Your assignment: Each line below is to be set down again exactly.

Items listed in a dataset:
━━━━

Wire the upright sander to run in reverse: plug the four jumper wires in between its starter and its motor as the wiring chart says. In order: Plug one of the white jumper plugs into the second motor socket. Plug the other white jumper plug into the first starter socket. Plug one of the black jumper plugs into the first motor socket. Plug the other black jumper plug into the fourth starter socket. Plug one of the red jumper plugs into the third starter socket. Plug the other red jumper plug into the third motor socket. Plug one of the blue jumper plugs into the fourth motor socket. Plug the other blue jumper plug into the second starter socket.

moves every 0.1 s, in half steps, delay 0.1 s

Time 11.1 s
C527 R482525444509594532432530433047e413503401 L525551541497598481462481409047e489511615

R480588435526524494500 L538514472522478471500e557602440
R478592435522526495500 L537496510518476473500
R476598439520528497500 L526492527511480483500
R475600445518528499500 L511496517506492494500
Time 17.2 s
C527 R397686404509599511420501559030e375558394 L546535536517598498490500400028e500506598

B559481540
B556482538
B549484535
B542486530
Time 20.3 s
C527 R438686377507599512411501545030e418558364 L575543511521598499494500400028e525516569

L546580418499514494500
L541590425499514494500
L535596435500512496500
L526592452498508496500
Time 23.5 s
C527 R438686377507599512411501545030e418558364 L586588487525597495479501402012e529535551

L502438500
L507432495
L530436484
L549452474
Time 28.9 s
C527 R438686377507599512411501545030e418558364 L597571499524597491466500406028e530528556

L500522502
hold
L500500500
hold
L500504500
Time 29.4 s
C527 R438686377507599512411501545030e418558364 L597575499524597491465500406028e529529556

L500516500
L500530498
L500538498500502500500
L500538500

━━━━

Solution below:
Wire the upright sander to run in reverse: plug the four jumper wires in between its starter and its motor as the wiring chart says. In order: Plug one of the white jumper plugs into the second motor socket. Plug the other white jumper plug into the first starter socket. Plug one of the black jumper plugs into the first motor socket. Plug the other black jumper plug into the fourth starter socket. Plug one of the red jumper plugs into the third starter socket. Plug the other red jumper plug into the third motor socket. Plug one of the blue jumper plugs into the fourth motor socket. Plug the other blue jumper plug into the second starter socket.

moves every 0.1 s, in half steps, delay 0.1 s

Time 11.1 s
C527 R482525444509594532432530433047e413503401 L525551541497598481462481409047e489511615

R480588435526524494500 L538514472522478471500e557602440
R478592435522526495500 L537496510518476473500
R476598439520528497500 L526492527511480483500
R475600445518528499500 L511496517506492494500
Time 17.2 s
C527 R397686404509599511420501559030e375558394 L546535536517598498490500400028e500506598

B559481540
B556482538
B549484535
B542486530
Time 20.3 s
C527 R438686377507599512411501545030e418558364 L575543511521598499494500400028e525516569

L546580418499514494500
L541590425499514494500
L535596435500512496500
L526592452498508496500
Time 23.5 s
C527 R438686377507599512411501545030e418558364 L586588487525597495479501402012e529535551

L502438500
L507432495
L530436484
L549452474
Time 28.9 s
C527 R438686377507599512411501545030e418558364 L597571499524597491466500406028e530528556

L500522502
hold
L500500500
hold
L500504500
Time 29.4 s
C527 R438686377507599512411501545030e418558364 L597575499524597491465500406028e529529556

L500516500
L500530498
L500538498500502500500
L500538500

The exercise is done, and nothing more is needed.